I now boringly have to play the German card. There’s one country in recent history, still recent comparatively, that has really messed up. It has been Germany, two world wars, and executed to utmost brutality and inhumanity. I didn’t do it, but I have grown up in the memory of it, in the institutional and cultural memory of it.

Germans today are not the same Germans as they were back then. The German state is not what it was back then. And that gives me hope also for Russia. And I have to live with this hope. I’d have to see this also in a hopeful manner because all our frustrations to the contrary, the lessons we draw from history can be just as depressing as hopeful.

Depressing if you believe that people somehow magically evolve. We have discovered mechanisms through which we mostly have ended biological evolution for humans. Thank goodness, because biologic evolution means many people have to die for improvements to genetically through survival to come through. So, it’s not a bad thing that most humans get to live and many more than ever before.
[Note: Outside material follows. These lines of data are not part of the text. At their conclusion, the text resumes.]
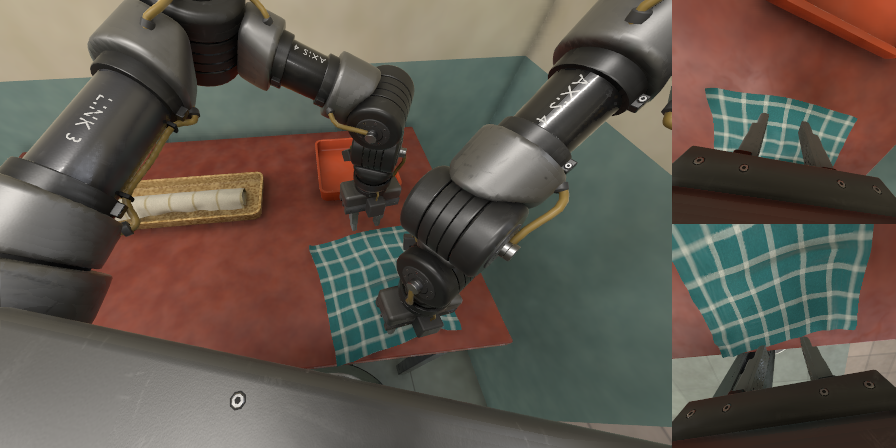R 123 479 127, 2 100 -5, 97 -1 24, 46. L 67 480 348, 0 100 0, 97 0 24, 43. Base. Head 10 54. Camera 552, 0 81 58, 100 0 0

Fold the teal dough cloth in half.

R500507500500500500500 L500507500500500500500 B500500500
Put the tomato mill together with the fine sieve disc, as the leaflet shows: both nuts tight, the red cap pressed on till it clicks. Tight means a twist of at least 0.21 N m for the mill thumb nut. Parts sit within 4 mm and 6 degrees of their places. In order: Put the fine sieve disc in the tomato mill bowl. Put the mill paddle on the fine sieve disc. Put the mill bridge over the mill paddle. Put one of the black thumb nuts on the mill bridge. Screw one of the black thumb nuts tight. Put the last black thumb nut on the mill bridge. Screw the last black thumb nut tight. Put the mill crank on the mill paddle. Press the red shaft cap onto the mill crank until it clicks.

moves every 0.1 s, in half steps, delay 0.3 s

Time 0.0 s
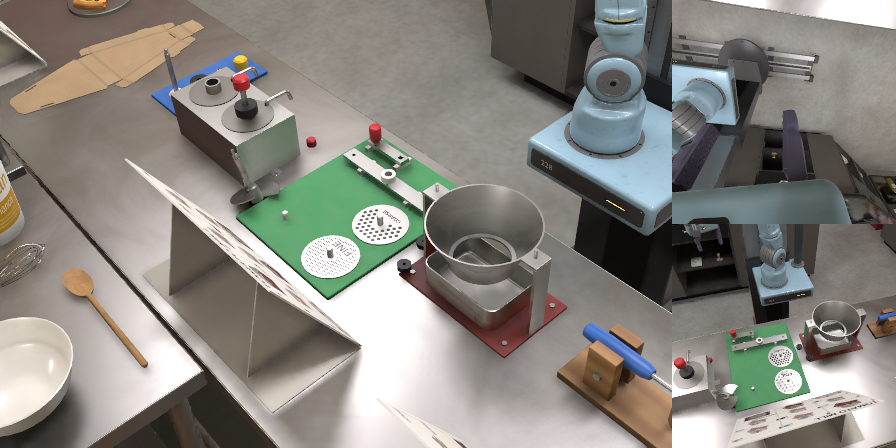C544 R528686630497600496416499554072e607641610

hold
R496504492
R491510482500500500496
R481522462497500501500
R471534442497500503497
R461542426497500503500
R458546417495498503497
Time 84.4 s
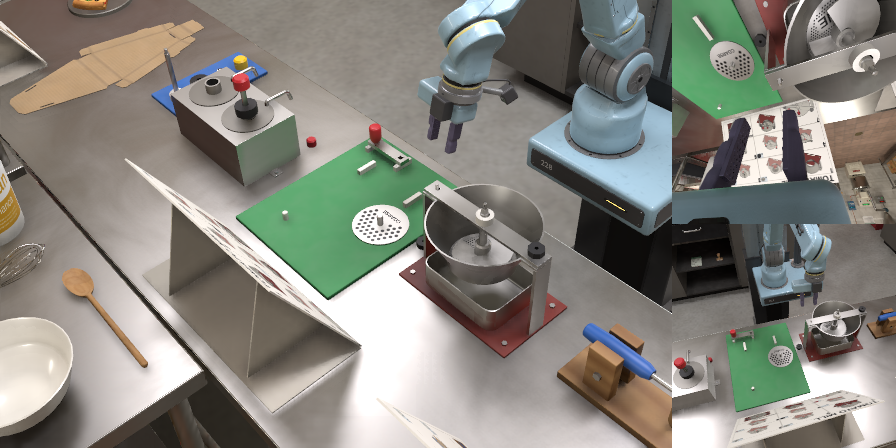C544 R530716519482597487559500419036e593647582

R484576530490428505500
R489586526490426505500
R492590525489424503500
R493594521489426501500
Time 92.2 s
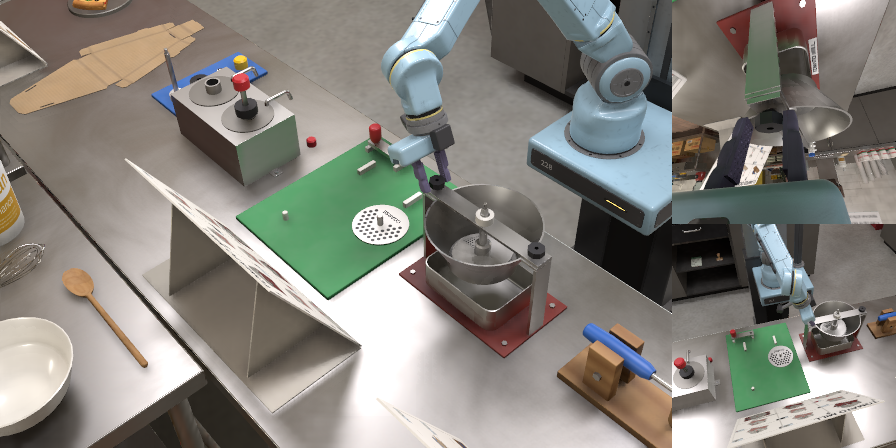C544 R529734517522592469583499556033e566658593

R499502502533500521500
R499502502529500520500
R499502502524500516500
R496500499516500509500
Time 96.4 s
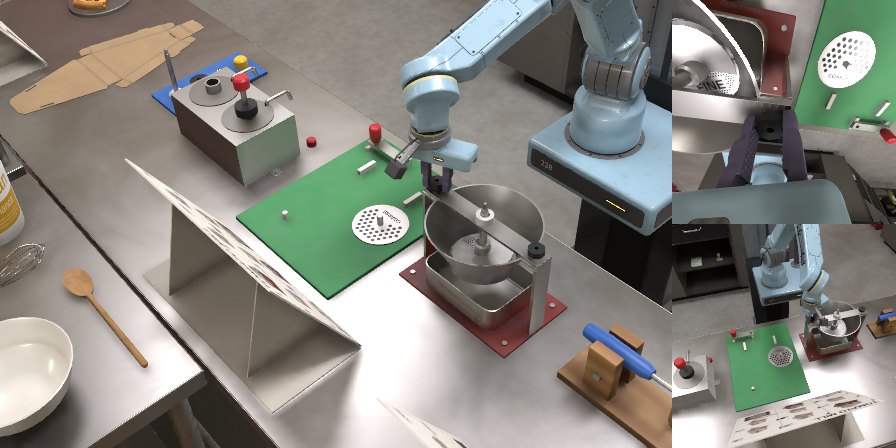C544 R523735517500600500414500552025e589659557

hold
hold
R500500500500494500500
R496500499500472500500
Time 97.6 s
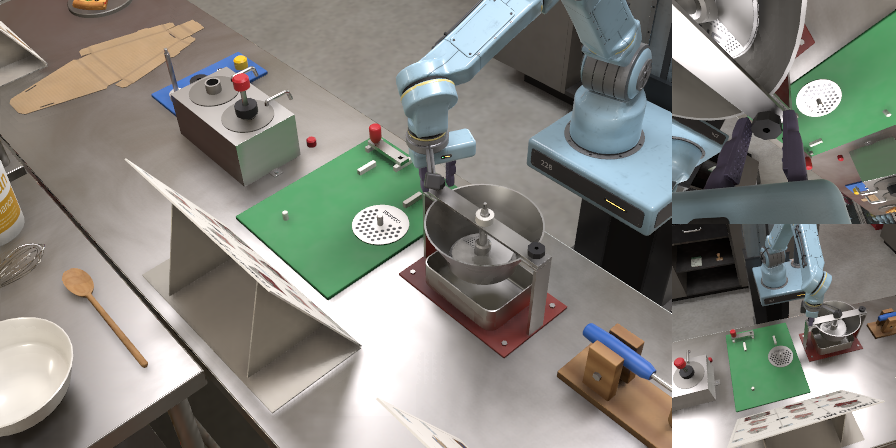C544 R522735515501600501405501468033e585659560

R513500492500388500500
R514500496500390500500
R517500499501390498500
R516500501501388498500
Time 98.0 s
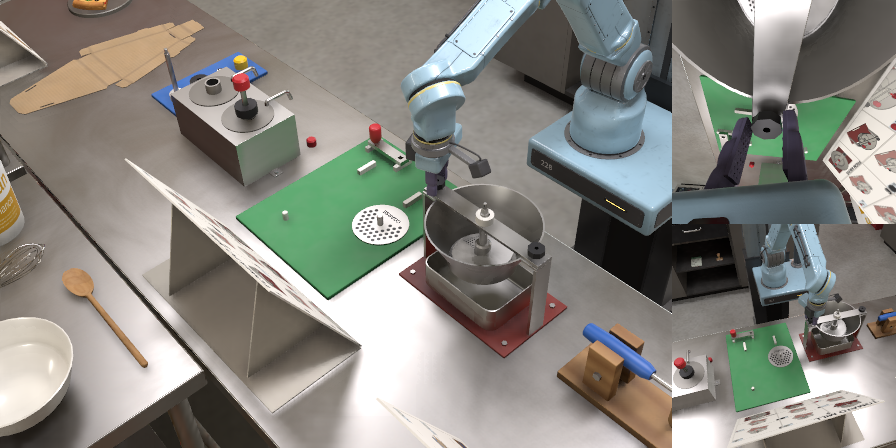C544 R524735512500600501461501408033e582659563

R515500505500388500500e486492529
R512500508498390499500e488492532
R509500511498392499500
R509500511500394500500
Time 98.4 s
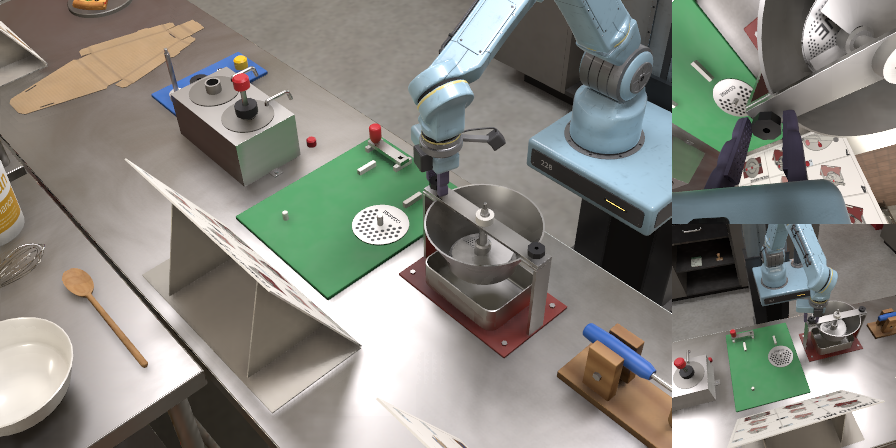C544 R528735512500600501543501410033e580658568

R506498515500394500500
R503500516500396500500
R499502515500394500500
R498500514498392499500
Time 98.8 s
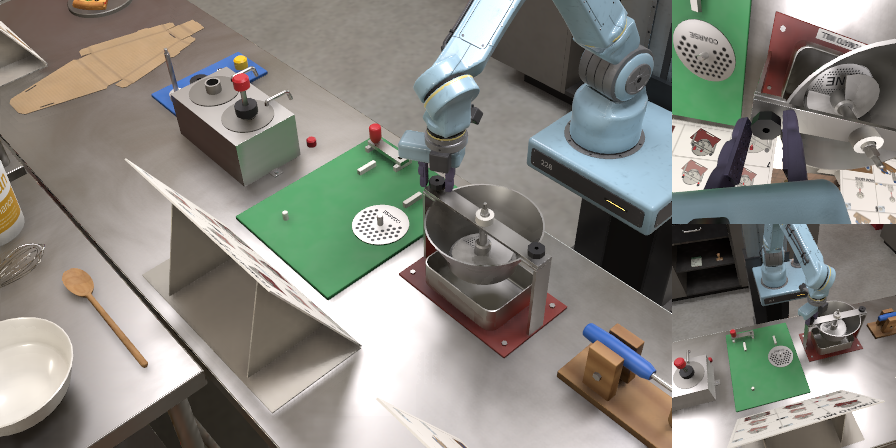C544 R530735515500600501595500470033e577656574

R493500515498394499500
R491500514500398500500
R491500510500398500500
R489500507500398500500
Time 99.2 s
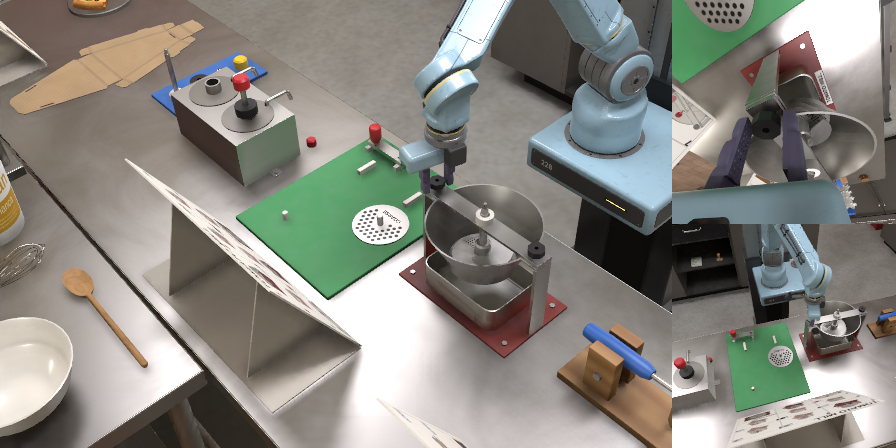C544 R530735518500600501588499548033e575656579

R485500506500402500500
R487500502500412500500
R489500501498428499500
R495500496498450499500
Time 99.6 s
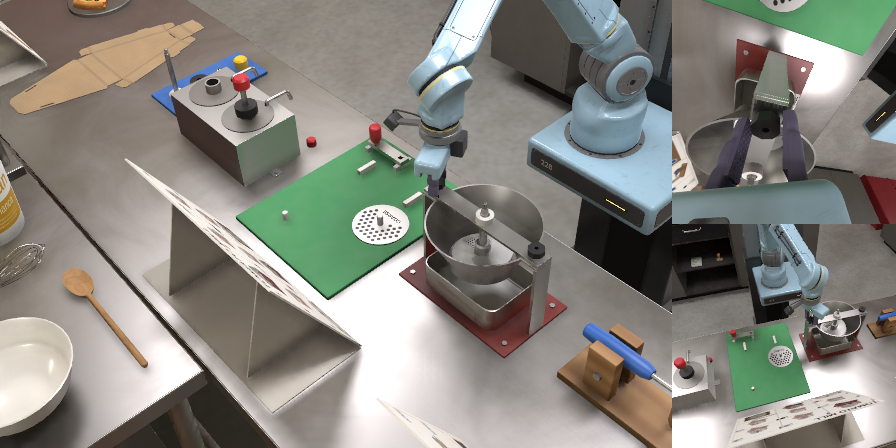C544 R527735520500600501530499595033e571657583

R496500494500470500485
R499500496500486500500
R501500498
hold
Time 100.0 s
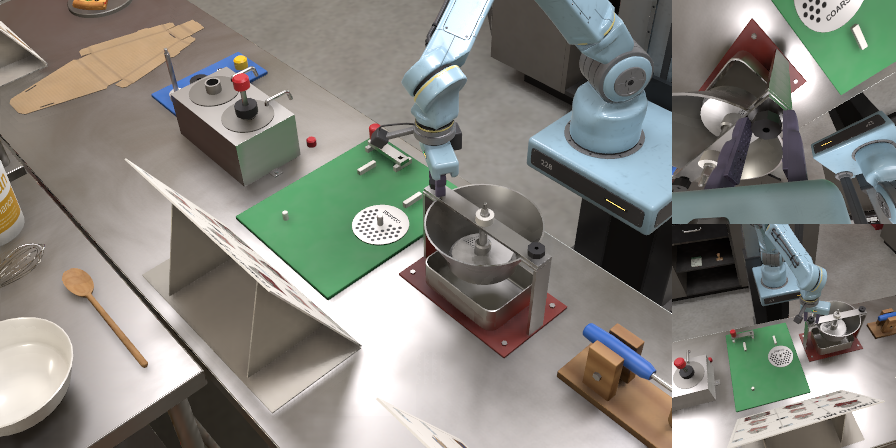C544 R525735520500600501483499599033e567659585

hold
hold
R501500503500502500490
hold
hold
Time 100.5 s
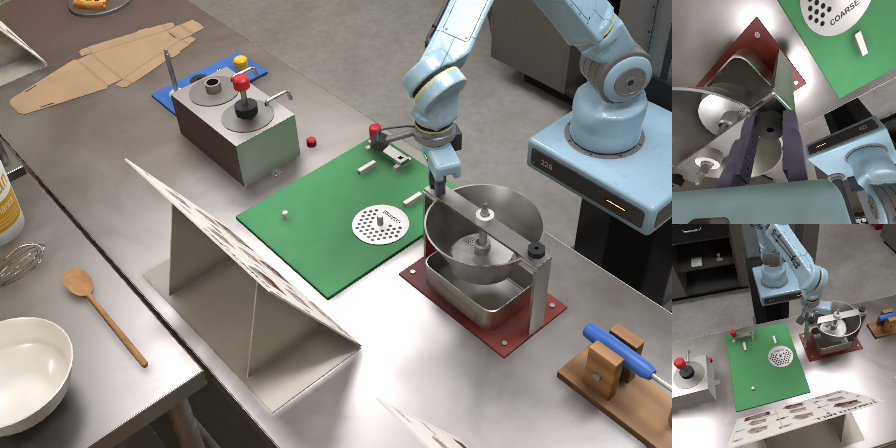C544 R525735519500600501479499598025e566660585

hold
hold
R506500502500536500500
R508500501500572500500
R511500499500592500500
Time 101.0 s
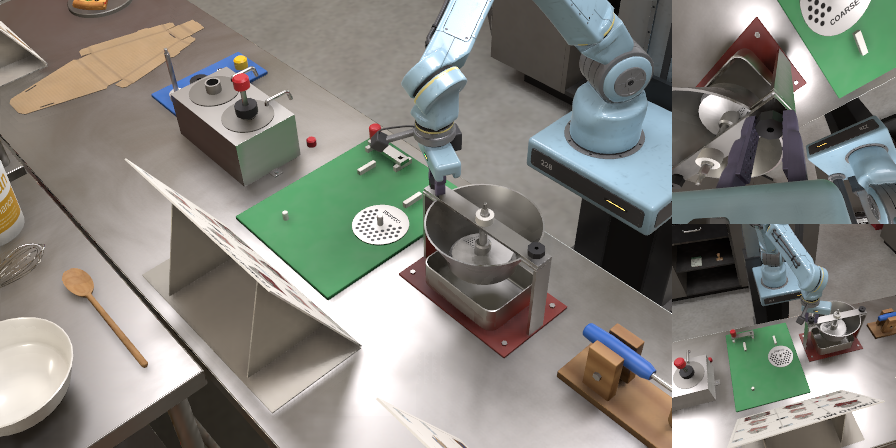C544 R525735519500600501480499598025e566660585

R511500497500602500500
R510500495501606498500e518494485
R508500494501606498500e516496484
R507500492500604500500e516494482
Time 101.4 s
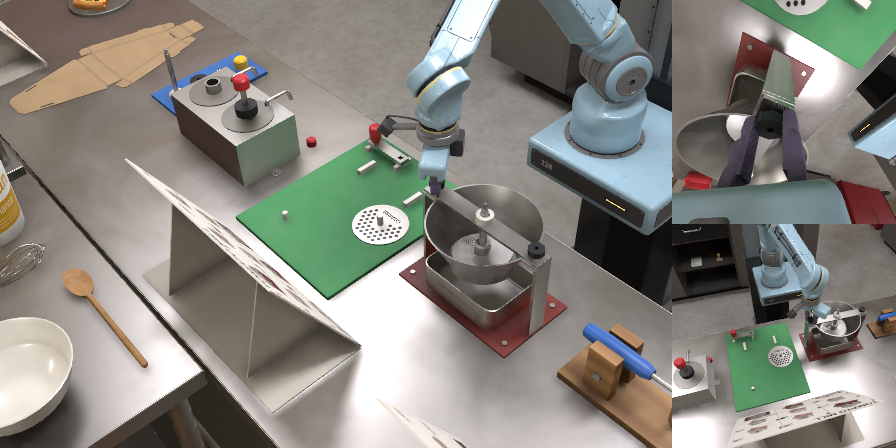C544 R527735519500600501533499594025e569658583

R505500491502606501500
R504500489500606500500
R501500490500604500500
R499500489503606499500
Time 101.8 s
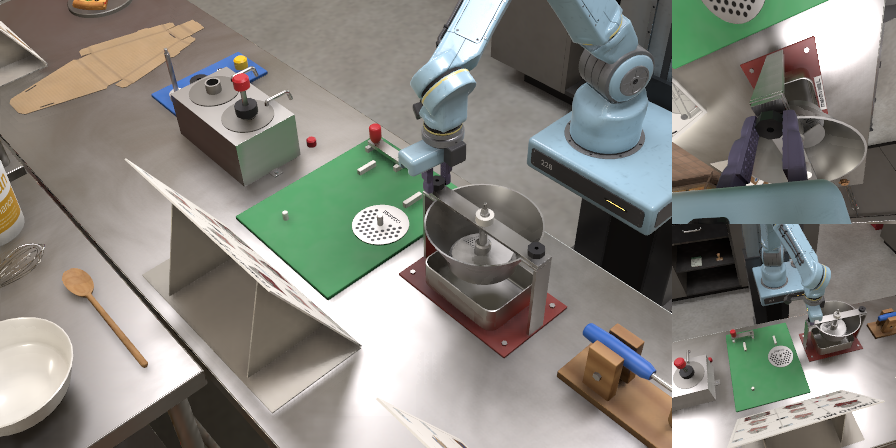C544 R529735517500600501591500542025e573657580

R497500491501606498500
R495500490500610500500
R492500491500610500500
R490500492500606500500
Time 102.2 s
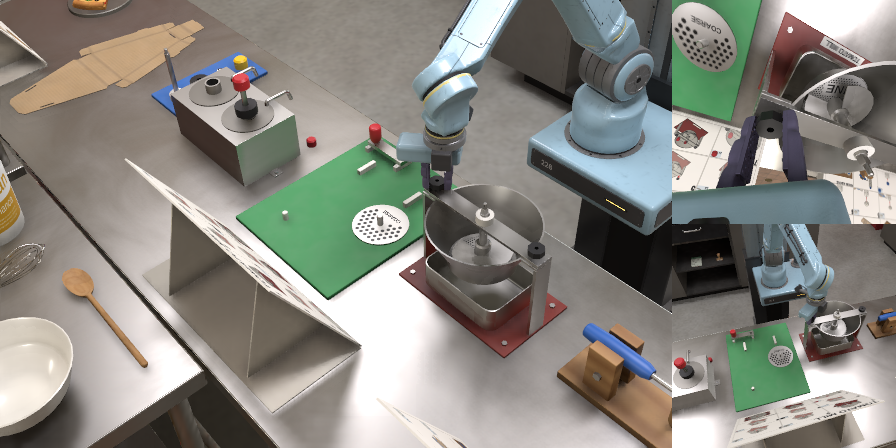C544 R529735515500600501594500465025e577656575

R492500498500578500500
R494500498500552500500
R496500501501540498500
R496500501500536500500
If you look at the percentage of people dying from wars nowadays, it’s much fewer than in early humanity. Doesn’t mean that there’s no brutality. Doesn’t mean that there’s no suffering, but it means there can be some hope that we may not be evolving, but our cultures maybe, our institutions, maybe those things that keep us in check.

Cautiously optimistic about the future sounds boring, but maybe that’s a good thing.

Many people talk about an AI apocalypse. Yeah, I think AI is going to have a major effect. I have talked about AI. You can look at those videos. But humans are humans and they will figure out how to correct any of those extremes. If the machines get too powerful, well, humans know how to rage against the machine. If people don’t have work and meaning anymore, they’ll do something about that. That’s been the pattern of human beings in the past. We’ll figure out a way.

There will be some humans that reject that technology, some that use it in moderation, and some that probably want to merge with a machine. Maybe we’ll see three or more tribes like that. Oh well, that certainly is better than an AI apocalypse.

Climate change is real. But we’ll figure that out too. Sadly, maybe a little bit too late and we may have to live through some more drastic consequences. But we have to be hopeful that our technology and also the way we live can be adopted sensibly to fight that too. When it comes to survival, humans have that ability. I have to believe this. I want to believe this. And I want to be boring on that issue, too. Yeah, it’s an issue, but we’ll figure it out.

Politically, we always say we are divided. Well, you know, when has that never ever never been the case? It may seems more drastic now because we have social media. We have even our regular media much more polarized than ever before. That too shall pass because for every extremist there are many more moderates that say we don’t want extremism. We want politics to solve concrete problems of humanity no matter what the ideology is.

Sounds boring. Boring is good.

Yeah, I leave it at that. Hopefully, the kind of boring you’ll get from me is one that elevates or helps you elevate your thinking, that helps me elevate mine throughout the process of this. This is just as much a conversation with you as an exhortation towards me to become better at this. And so hopefully we’ll elevate each other and we’ll learn together and our attempts become a little bit less erratic and more purposeful over time.

[This was originally posted to YouTube as a video. This post is a slightly abbreviated transcript, preserving the oral style of the video.]